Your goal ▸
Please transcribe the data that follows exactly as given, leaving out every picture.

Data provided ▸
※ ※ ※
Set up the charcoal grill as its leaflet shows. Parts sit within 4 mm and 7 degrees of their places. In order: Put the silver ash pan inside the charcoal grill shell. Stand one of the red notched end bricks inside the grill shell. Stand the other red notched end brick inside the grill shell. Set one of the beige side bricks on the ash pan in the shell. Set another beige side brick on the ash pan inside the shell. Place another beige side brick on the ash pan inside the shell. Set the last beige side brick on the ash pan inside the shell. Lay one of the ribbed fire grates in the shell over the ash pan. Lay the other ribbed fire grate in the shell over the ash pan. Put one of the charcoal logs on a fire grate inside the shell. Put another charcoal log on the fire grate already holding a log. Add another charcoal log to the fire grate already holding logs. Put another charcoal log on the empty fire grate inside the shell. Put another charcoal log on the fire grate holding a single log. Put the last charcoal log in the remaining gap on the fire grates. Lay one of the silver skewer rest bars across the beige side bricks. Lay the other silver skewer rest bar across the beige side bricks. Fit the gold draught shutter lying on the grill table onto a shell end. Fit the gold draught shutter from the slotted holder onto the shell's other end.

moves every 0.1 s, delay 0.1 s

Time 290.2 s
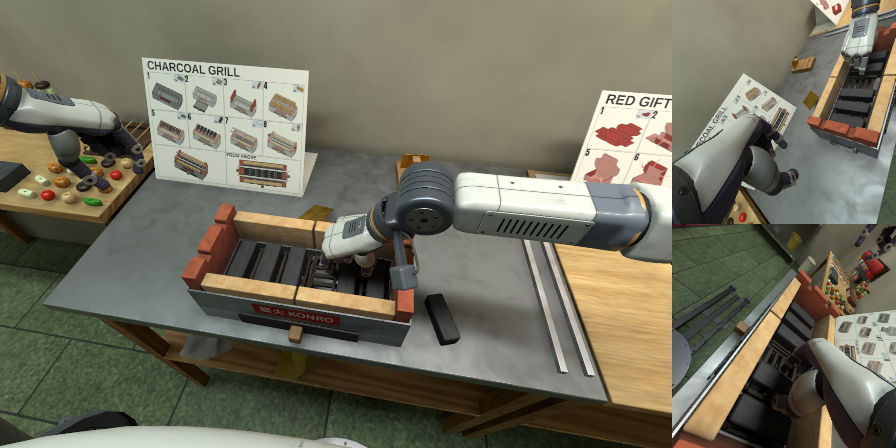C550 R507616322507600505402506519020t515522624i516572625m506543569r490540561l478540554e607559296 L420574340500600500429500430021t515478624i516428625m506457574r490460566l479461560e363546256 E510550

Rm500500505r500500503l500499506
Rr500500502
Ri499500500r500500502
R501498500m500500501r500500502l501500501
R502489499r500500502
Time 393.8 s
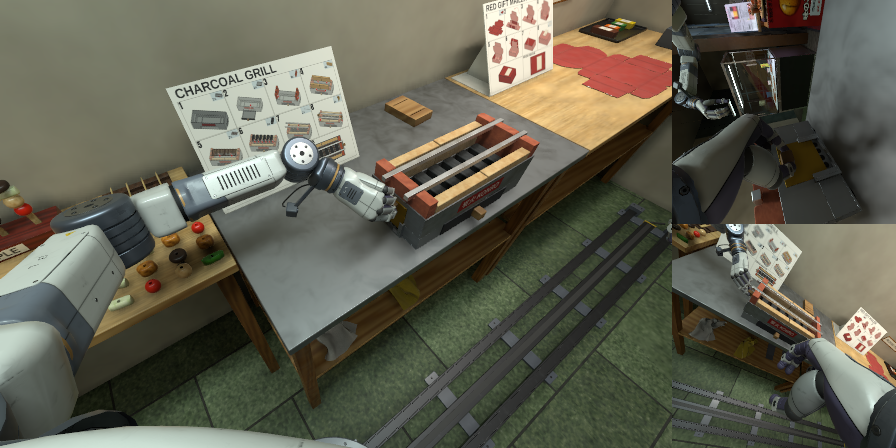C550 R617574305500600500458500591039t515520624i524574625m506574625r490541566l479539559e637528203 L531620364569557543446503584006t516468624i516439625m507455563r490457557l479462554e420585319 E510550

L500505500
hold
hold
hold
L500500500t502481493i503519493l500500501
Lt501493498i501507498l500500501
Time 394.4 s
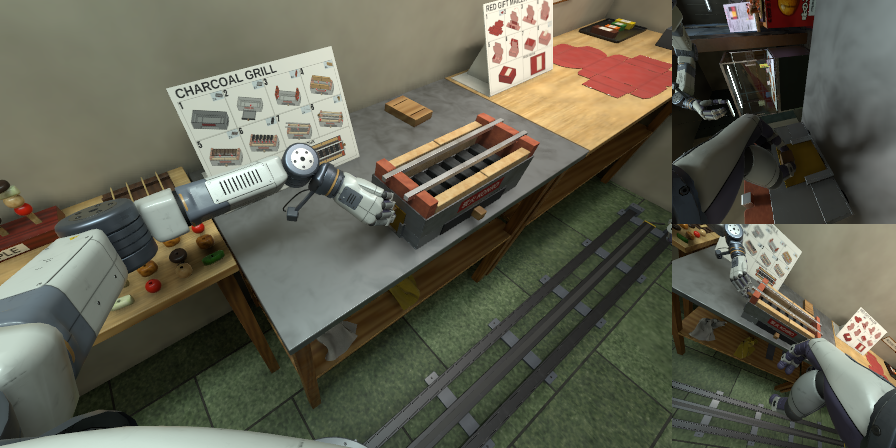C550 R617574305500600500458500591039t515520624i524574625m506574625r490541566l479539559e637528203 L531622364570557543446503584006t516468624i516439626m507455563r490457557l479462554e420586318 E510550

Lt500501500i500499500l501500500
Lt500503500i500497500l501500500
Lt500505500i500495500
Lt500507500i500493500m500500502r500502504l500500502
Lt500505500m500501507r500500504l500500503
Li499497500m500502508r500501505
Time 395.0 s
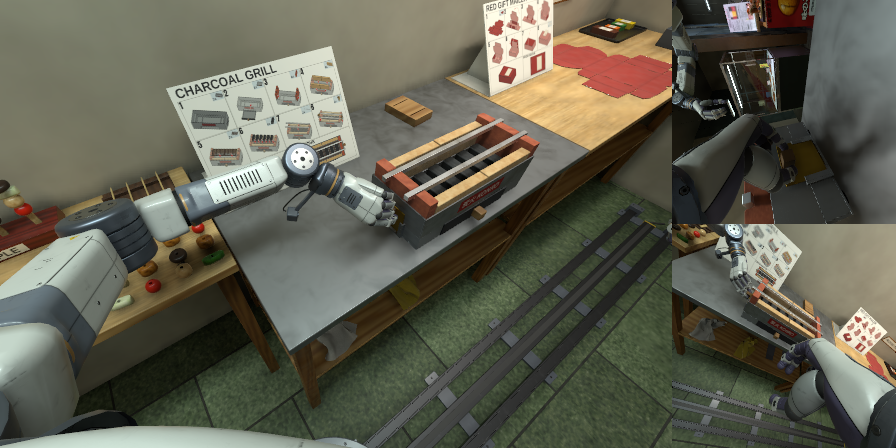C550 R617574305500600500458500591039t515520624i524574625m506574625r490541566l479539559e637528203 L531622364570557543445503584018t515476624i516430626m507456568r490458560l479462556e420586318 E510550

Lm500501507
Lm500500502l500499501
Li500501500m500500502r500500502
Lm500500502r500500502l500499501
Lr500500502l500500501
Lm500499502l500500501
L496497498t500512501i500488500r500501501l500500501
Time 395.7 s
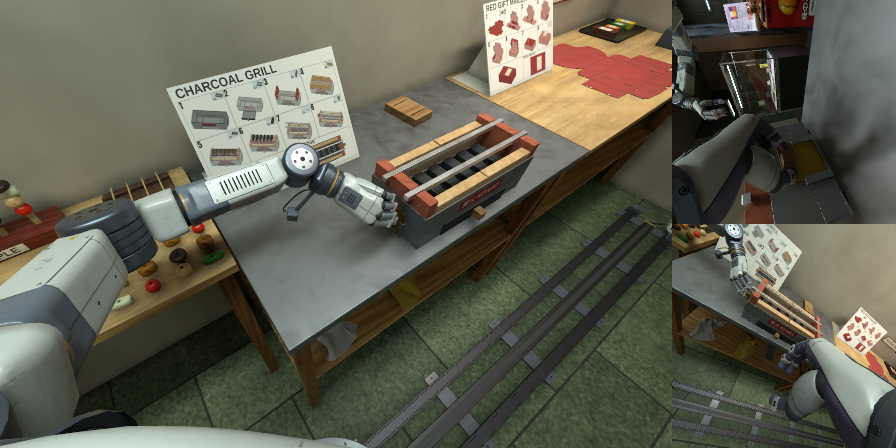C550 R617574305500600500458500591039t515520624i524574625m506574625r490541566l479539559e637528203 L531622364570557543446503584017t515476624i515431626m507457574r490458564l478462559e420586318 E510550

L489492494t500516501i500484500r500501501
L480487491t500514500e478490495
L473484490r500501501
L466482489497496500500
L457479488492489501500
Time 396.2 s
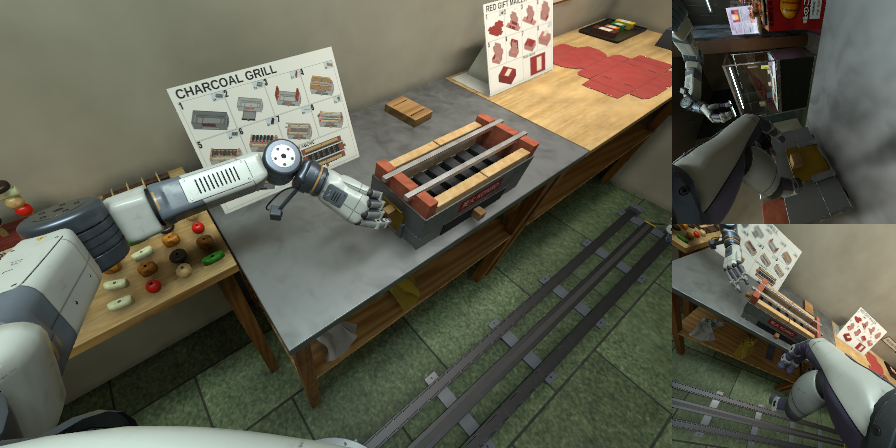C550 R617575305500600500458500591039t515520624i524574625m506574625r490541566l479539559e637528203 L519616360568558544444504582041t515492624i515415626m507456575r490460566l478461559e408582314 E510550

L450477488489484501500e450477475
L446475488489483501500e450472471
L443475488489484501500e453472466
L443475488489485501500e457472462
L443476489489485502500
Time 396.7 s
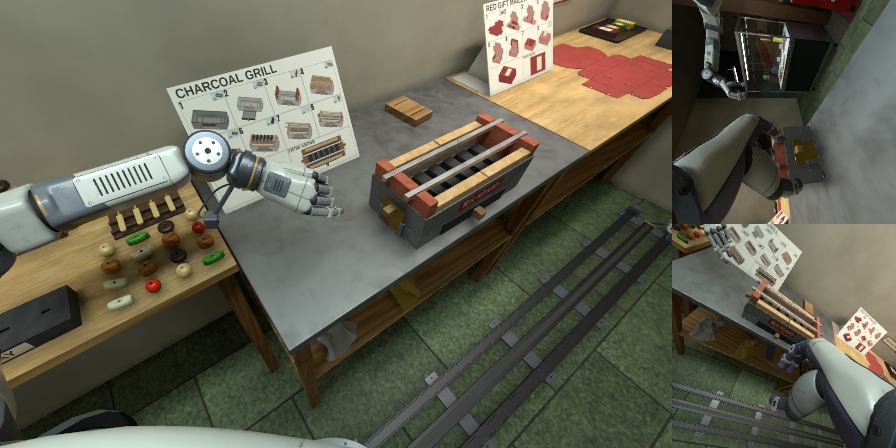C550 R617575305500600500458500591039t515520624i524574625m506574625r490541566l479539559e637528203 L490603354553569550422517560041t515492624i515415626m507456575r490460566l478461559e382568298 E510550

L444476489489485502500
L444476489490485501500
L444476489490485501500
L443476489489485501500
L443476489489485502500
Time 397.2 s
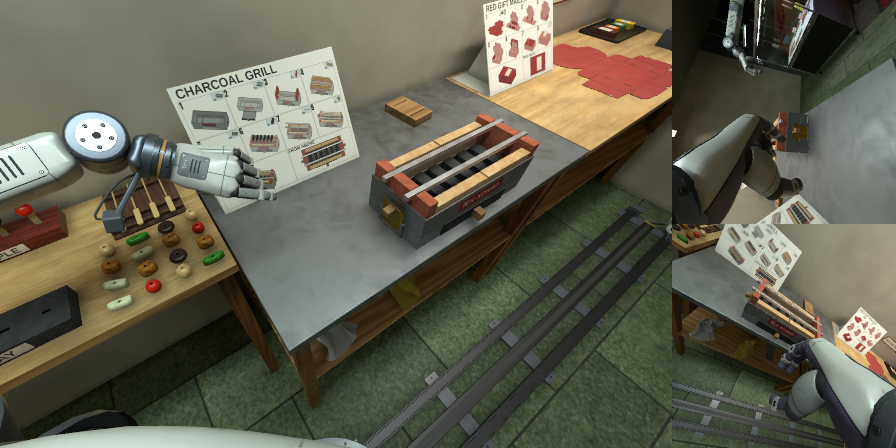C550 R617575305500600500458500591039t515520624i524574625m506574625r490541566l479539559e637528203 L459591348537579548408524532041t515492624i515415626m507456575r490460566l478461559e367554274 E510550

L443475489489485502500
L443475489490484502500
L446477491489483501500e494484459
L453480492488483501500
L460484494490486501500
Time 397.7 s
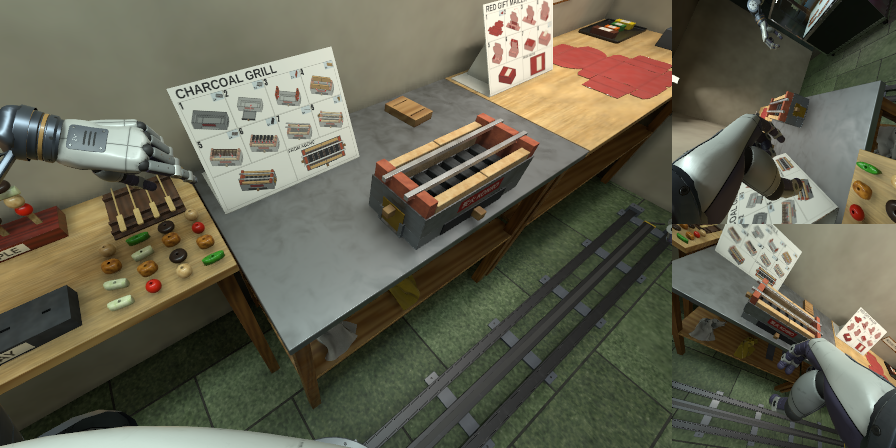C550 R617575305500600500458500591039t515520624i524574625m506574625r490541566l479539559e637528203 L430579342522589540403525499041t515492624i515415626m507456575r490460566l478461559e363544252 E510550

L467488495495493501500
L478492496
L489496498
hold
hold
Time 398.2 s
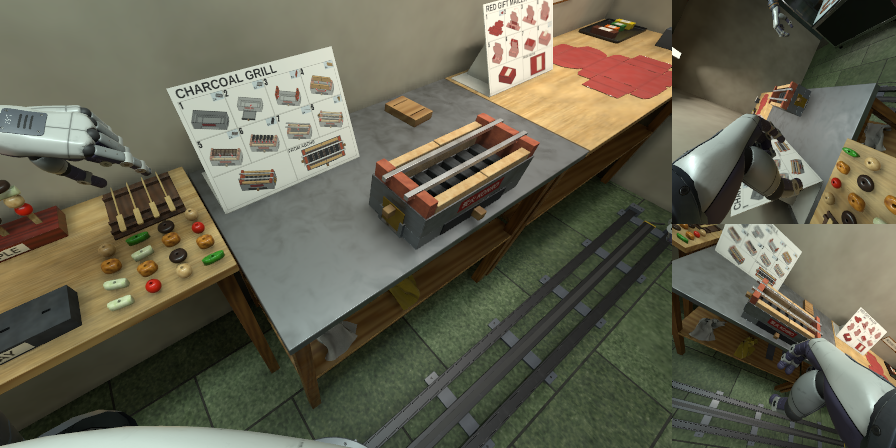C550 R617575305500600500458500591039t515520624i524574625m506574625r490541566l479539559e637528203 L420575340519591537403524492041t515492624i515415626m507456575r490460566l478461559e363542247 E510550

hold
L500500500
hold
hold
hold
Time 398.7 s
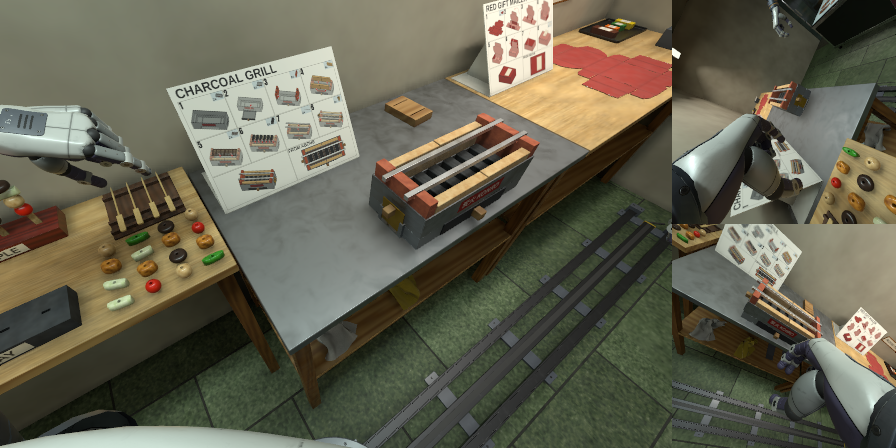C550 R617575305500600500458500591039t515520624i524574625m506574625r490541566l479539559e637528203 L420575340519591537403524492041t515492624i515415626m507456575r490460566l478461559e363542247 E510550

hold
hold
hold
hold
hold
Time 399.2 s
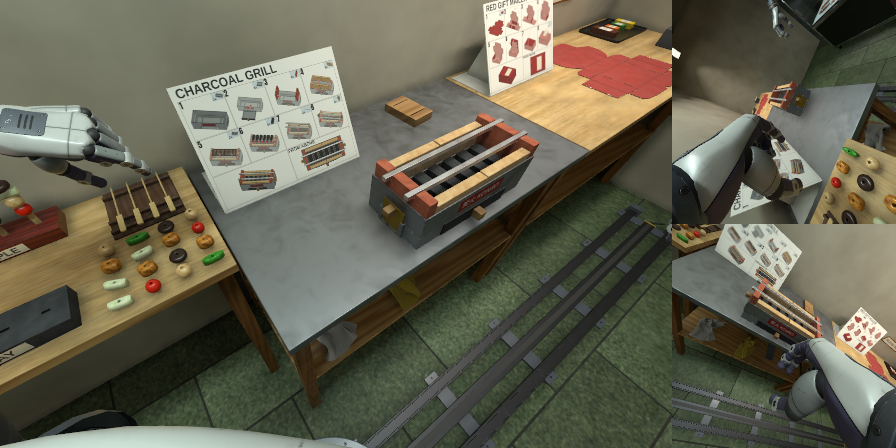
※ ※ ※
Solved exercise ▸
Set up the charcoal grill as its leaflet shows. Parts sit within 4 mm and 7 degrees of their places. In order: Put the silver ash pan inside the charcoal grill shell. Stand one of the red notched end bricks inside the grill shell. Stand the other red notched end brick inside the grill shell. Set one of the beige side bricks on the ash pan in the shell. Set another beige side brick on the ash pan inside the shell. Place another beige side brick on the ash pan inside the shell. Set the last beige side brick on the ash pan inside the shell. Lay one of the ribbed fire grates in the shell over the ash pan. Lay the other ribbed fire grate in the shell over the ash pan. Put one of the charcoal logs on a fire grate inside the shell. Put another charcoal log on the fire grate already holding a log. Add another charcoal log to the fire grate already holding logs. Put another charcoal log on the empty fire grate inside the shell. Put another charcoal log on the fire grate holding a single log. Put the last charcoal log in the remaining gap on the fire grates. Lay one of the silver skewer rest bars across the beige side bricks. Lay the other silver skewer rest bar across the beige side bricks. Fit the gold draught shutter lying on the grill table onto a shell end. Fit the gold draught shutter from the slotted holder onto the shell's other end.

moves every 0.1 s, delay 0.1 s

Time 290.2 s
C550 R507616322507600505402506519020t515522624i516572625m506543569r490540561l478540554e607559296 L420574340500600500429500430021t515478624i516428625m506457574r490460566l479461560e363546256 E510550

Rm500500505r500500503l500499506
Rr500500502
Ri499500500r500500502
R501498500m500500501r500500502l501500501
R502489499r500500502
Time 393.8 s
C550 R617574305500600500458500591039t515520624i524574625m506574625r490541566l479539559e637528203 L531620364569557543446503584006t516468624i516439625m507455563r490457557l479462554e420585319 E510550

L500505500
hold
hold
hold
L500500500t502481493i503519493l500500501
Lt501493498i501507498l500500501
Time 394.4 s
C550 R617574305500600500458500591039t515520624i524574625m506574625r490541566l479539559e637528203 L531622364570557543446503584006t516468624i516439626m507455563r490457557l479462554e420586318 E510550

Lt500501500i500499500l501500500
Lt500503500i500497500l501500500
Lt500505500i500495500
Lt500507500i500493500m500500502r500502504l500500502
Lt500505500m500501507r500500504l500500503
Li499497500m500502508r500501505
Time 395.0 s
C550 R617574305500600500458500591039t515520624i524574625m506574625r490541566l479539559e637528203 L531622364570557543445503584018t515476624i516430626m507456568r490458560l479462556e420586318 E510550

Lm500501507
Lm500500502l500499501
Li500501500m500500502r500500502
Lm500500502r500500502l500499501
Lr500500502l500500501
Lm500499502l500500501
L496497498t500512501i500488500r500501501l500500501
Time 395.7 s
C550 R617574305500600500458500591039t515520624i524574625m506574625r490541566l479539559e637528203 L531622364570557543446503584017t515476624i515431626m507457574r490458564l478462559e420586318 E510550

L489492494t500516501i500484500r500501501
L480487491t500514500e478490495
L473484490r500501501
L466482489497496500500
L457479488492489501500
Time 396.2 s
C550 R617575305500600500458500591039t515520624i524574625m506574625r490541566l479539559e637528203 L519616360568558544444504582041t515492624i515415626m507456575r490460566l478461559e408582314 E510550

L450477488489484501500e450477475
L446475488489483501500e450472471
L443475488489484501500e453472466
L443475488489485501500e457472462
L443476489489485502500
Time 396.7 s
C550 R617575305500600500458500591039t515520624i524574625m506574625r490541566l479539559e637528203 L490603354553569550422517560041t515492624i515415626m507456575r490460566l478461559e382568298 E510550

L444476489489485502500
L444476489490485501500
L444476489490485501500
L443476489489485501500
L443476489489485502500
Time 397.2 s
C550 R617575305500600500458500591039t515520624i524574625m506574625r490541566l479539559e637528203 L459591348537579548408524532041t515492624i515415626m507456575r490460566l478461559e367554274 E510550

L443475489489485502500
L443475489490484502500
L446477491489483501500e494484459
L453480492488483501500
L460484494490486501500
Time 397.7 s
C550 R617575305500600500458500591039t515520624i524574625m506574625r490541566l479539559e637528203 L430579342522589540403525499041t515492624i515415626m507456575r490460566l478461559e363544252 E510550

L467488495495493501500
L478492496
L489496498
hold
hold
Time 398.2 s
C550 R617575305500600500458500591039t515520624i524574625m506574625r490541566l479539559e637528203 L420575340519591537403524492041t515492624i515415626m507456575r490460566l478461559e363542247 E510550

hold
L500500500
hold
hold
hold
Time 398.7 s
C550 R617575305500600500458500591039t515520624i524574625m506574625r490541566l479539559e637528203 L420575340519591537403524492041t515492624i515415626m507456575r490460566l478461559e363542247 E510550

hold
hold
hold
hold
hold
Time 399.2 s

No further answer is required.